Pearl Wise is a parole committee member from Monroe. She is a former probation and parole officer.
“All the law enforcement are opposed to your release,” she said to DeWoody.
“We are certainly willing to accept any stipulation to not go north of Alexandria or north of Opelousas,” DeWoody’s attorney Keith Nordyke interjects.
“That’s a good idea. I like that,” Wise said. “You also have victim opposition once again that’s been expressed. I just don’t .... Like you said, there’s nothing you can do about that. It still shows up.”
The Louisiana Parole Project, a program that helps get parolees back into regular life, was prepared to take DeWoody into their program. He was to work with the project and the Refinery Mission in Opelousas.
Telephone calls and emails from the Ruston Leader to the Louisiana Parole Project were not answered. Neither did the parole committee respond to similar inquiries asking about their action.
Based on the audio, the committee did not ask DeWoody any questions about his record.

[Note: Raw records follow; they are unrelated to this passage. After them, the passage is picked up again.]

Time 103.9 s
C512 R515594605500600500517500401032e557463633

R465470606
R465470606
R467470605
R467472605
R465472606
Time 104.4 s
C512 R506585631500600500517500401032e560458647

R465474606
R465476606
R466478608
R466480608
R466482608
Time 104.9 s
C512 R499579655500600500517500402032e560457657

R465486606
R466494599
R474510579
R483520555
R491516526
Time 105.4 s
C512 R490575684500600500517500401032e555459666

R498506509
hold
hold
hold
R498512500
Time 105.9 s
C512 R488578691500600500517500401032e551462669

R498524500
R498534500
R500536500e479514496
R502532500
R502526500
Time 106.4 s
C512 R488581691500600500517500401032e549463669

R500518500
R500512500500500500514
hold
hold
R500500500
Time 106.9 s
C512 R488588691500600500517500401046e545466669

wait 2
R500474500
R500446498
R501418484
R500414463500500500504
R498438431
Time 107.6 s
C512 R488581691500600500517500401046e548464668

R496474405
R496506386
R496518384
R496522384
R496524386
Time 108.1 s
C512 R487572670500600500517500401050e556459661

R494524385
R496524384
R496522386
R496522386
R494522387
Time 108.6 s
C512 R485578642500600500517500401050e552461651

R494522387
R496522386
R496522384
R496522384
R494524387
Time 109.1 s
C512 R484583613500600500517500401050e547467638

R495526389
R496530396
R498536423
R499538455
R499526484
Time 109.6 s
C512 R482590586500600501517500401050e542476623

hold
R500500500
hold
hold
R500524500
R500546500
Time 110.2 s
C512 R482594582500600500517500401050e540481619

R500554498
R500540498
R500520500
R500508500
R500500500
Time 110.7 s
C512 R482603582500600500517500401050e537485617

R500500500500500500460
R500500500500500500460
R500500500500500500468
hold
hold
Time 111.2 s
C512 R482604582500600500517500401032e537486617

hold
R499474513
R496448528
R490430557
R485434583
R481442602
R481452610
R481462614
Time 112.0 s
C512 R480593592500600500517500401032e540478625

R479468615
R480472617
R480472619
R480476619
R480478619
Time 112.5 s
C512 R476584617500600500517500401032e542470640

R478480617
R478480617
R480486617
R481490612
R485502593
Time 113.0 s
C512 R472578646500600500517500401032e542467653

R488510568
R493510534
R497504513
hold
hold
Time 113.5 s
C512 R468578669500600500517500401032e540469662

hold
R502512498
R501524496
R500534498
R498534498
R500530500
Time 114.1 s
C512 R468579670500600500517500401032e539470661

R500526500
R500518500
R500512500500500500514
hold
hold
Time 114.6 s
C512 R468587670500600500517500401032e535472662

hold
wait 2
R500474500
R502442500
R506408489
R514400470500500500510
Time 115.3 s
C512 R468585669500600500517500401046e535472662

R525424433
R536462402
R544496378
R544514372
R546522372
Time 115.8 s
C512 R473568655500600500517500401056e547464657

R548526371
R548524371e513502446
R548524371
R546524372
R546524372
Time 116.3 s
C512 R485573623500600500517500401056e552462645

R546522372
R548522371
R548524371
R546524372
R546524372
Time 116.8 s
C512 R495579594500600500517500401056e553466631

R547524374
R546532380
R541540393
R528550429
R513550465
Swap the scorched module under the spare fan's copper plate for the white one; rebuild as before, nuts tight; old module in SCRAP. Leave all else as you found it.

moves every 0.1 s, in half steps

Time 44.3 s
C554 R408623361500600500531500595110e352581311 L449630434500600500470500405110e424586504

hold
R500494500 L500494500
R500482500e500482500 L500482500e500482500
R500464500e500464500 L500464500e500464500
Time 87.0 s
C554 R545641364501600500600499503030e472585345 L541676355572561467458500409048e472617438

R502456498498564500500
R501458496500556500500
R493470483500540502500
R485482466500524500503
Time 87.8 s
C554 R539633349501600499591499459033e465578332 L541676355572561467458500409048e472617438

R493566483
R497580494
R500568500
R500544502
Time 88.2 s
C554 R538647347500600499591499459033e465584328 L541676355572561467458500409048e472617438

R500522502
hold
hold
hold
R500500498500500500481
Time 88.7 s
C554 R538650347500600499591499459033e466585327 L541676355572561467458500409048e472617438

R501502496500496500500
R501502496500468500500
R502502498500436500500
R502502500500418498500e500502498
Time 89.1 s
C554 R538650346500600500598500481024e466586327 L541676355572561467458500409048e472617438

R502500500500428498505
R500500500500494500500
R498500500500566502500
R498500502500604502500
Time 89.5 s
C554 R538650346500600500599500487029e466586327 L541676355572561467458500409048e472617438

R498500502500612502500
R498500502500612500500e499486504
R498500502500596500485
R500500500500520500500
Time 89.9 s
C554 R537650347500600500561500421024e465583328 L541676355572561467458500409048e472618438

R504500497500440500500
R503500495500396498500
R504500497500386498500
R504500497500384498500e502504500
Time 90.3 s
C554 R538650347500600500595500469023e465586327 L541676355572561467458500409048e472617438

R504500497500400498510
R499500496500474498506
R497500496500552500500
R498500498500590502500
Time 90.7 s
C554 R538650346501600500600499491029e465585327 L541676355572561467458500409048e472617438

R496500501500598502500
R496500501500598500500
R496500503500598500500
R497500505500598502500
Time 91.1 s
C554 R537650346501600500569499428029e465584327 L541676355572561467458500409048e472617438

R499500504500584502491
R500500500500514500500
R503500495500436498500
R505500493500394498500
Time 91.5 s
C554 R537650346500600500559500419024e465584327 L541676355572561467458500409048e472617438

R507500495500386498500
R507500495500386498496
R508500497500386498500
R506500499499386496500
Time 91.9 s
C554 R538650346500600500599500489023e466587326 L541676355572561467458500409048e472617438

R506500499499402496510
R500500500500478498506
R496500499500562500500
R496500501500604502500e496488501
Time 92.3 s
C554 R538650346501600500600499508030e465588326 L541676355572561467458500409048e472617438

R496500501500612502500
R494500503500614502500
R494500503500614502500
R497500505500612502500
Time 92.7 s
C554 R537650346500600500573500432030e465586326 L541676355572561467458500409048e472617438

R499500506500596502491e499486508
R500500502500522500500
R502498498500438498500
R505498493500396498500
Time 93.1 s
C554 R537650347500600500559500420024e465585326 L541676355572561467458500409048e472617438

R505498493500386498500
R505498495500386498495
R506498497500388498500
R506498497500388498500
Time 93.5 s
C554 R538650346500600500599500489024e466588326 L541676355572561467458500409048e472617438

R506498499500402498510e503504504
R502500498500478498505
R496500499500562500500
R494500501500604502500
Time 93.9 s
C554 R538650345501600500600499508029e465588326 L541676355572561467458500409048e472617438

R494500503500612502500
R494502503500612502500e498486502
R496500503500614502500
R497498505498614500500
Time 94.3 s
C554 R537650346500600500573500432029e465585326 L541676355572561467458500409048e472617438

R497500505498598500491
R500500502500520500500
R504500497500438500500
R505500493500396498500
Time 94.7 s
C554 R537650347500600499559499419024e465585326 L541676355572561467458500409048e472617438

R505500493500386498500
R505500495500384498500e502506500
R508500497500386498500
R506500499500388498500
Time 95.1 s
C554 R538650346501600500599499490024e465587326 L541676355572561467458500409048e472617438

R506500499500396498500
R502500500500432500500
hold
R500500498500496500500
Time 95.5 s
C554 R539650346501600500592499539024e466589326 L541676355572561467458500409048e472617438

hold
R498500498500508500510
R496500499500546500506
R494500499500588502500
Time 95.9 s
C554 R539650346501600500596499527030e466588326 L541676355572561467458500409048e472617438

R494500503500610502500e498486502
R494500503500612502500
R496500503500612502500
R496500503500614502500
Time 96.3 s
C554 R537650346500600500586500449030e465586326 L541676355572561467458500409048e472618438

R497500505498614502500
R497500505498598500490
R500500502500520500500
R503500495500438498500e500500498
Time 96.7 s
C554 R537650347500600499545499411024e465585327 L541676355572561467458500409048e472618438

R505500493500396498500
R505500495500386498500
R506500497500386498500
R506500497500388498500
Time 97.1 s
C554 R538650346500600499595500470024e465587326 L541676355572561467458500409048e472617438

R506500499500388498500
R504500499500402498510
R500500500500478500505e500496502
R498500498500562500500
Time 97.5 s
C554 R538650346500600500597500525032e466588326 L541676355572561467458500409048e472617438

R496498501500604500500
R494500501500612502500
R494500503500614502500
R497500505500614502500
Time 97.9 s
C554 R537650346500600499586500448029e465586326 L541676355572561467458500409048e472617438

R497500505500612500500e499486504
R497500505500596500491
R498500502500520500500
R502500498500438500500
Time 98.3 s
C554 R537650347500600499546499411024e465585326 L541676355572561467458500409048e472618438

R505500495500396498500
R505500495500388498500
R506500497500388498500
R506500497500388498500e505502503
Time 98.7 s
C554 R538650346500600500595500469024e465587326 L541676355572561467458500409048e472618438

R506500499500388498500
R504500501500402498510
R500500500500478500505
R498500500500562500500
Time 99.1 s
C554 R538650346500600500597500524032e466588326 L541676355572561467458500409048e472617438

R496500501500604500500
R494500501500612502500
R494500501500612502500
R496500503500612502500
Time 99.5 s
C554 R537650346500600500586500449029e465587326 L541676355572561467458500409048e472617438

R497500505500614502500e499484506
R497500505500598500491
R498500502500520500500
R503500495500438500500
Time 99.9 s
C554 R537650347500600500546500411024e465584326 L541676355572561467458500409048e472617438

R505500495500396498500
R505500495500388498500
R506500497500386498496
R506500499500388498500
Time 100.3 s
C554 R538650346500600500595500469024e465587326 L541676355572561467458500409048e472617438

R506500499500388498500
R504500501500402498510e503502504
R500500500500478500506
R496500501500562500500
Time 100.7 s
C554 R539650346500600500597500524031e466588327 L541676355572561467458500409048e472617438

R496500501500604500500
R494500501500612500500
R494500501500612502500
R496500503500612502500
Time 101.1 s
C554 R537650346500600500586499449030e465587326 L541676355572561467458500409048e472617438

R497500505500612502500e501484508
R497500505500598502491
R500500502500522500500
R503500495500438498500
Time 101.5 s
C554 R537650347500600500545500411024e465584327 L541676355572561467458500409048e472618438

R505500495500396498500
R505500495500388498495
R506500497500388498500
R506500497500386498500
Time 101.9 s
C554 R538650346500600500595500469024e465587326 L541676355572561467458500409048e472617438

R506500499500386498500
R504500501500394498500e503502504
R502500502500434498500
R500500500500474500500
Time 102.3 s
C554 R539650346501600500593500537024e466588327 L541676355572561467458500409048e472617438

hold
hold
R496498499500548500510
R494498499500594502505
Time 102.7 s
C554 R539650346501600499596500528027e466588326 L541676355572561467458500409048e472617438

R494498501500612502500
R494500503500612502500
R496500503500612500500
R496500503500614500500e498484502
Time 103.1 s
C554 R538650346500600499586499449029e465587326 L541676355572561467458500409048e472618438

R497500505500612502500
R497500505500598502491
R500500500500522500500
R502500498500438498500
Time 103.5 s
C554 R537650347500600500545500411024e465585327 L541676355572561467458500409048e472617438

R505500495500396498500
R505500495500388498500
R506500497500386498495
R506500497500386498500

“Mr. DeWoody, I’m prepared to give you a chance, and I’m confident, based on everything we’ve heard, you’re going to take good advantage of it,” committee member Keith Jones, a Baton Rouge attorney and Louisiana Tech University graduate, said.
Wise asked DeWoody to donate $500 to the state victim’s reparation fund within the first seven years of his release and pay restitution to the victims “if that’s determined.”
After his release DeWoody wanted to go to a truck driving academy, he said, and eventually move to Texas.
How was he eligible?
Evidently, DeWoody was first eligible to seek parole in 2013 under Act 790, a state law that makes prisoners eligible to be considered if they are over age 45 and have served a prescribed percentage of their sentence, depending on whether they are first- or second-time felony convictions.
After DeWoody became eligible, the law was amended to exclude prisoners convicted of certain crimes, including kidnapping. But DeWoody was grandfathered in under the original law.
James said she was “just shocked” when she learned DeWoody had been paroled.
But “there’s nothing we can do,” she said.
And the new crimes apparently implicating DeWoody after his parole?
“Obviously, it’s disturbing, it’s the worst possible outcome,” James said. “This is the reason the DA’s office opposed his parole in the first place.”